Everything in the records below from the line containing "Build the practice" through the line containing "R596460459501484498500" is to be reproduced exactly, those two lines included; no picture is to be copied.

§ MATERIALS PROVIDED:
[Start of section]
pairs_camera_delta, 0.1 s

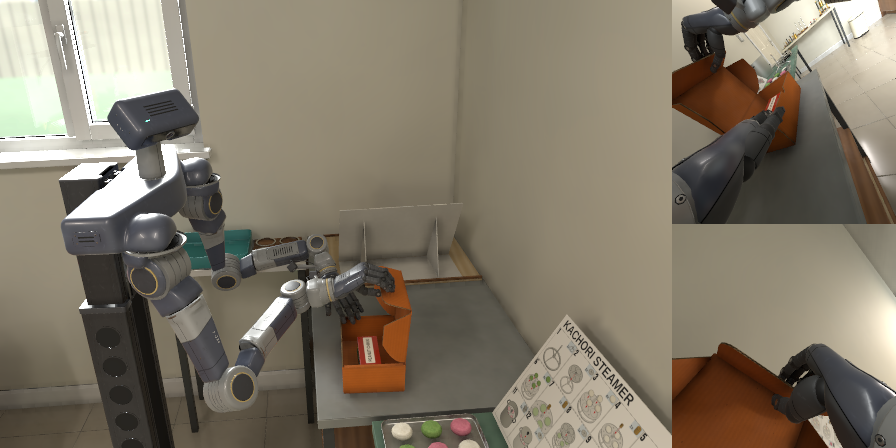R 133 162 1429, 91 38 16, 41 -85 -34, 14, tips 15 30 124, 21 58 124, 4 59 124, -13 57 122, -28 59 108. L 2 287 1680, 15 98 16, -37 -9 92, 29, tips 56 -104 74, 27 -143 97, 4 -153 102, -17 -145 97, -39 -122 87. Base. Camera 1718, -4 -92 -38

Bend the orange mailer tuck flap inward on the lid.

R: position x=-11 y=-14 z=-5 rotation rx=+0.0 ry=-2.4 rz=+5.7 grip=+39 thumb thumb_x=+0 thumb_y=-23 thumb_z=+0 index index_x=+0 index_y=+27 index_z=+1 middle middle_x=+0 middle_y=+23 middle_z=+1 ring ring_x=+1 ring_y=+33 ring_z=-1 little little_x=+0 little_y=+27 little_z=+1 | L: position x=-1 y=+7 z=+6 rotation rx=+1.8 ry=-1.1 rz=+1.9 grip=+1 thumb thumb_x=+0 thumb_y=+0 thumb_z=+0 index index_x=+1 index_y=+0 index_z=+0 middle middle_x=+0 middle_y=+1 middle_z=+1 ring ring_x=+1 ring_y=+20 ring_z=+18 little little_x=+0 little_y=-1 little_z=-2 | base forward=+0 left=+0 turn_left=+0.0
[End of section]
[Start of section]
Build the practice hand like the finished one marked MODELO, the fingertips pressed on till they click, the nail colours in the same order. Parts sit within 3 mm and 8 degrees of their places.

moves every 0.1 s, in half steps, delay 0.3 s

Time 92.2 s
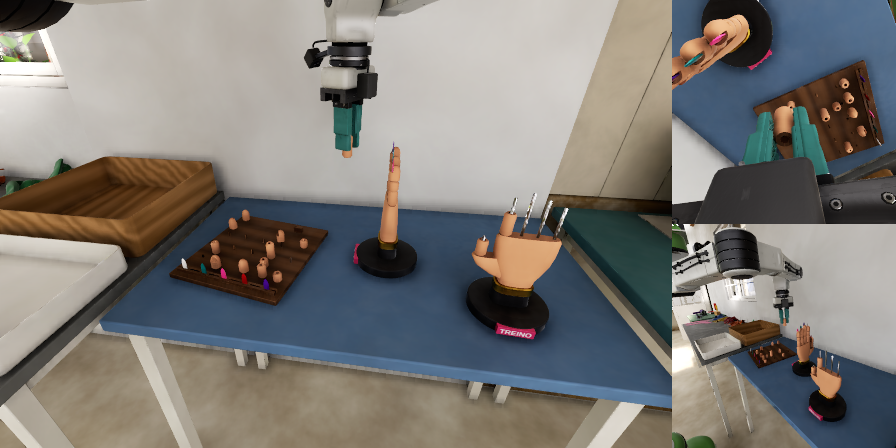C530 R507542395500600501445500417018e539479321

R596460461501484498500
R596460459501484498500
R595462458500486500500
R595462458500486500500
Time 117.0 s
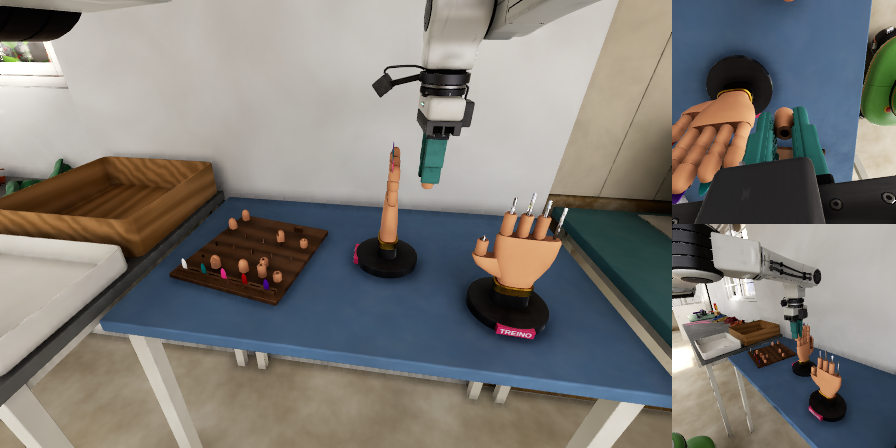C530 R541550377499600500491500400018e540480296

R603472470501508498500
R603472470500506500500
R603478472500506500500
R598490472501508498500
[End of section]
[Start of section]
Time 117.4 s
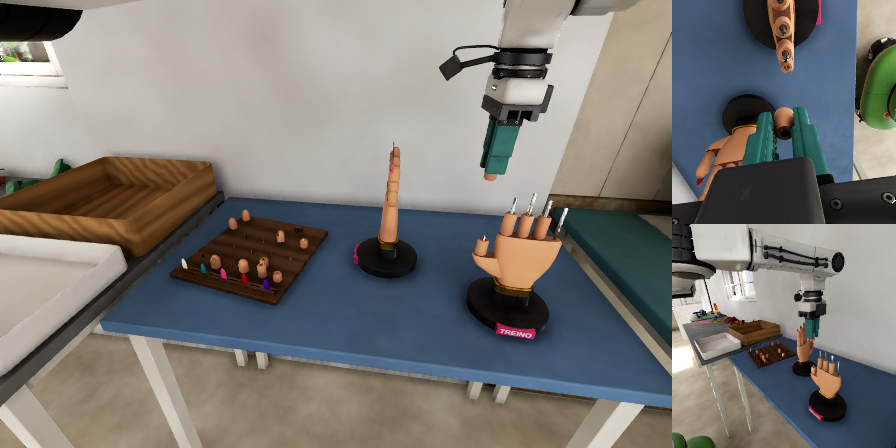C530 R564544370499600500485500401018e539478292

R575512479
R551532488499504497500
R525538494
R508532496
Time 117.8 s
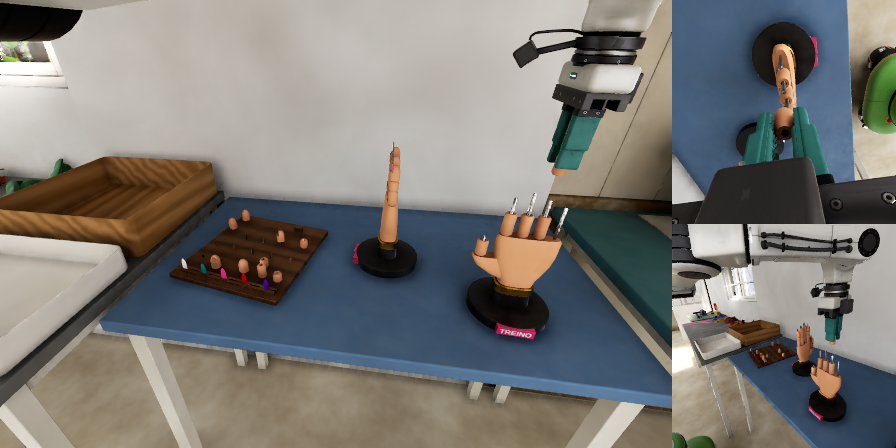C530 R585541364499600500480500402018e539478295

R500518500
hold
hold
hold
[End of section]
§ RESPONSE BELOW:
Build the practice hand like the finished one marked MODELO, the fingertips pressed on till they click, the nail colours in the same order. Parts sit within 3 mm and 8 degrees of their places.

moves every 0.1 s, in half steps, delay 0.3 s

Time 92.2 s
C530 R507542395500600501445500417018e539479321

R596460461501484498500
R596460459501484498500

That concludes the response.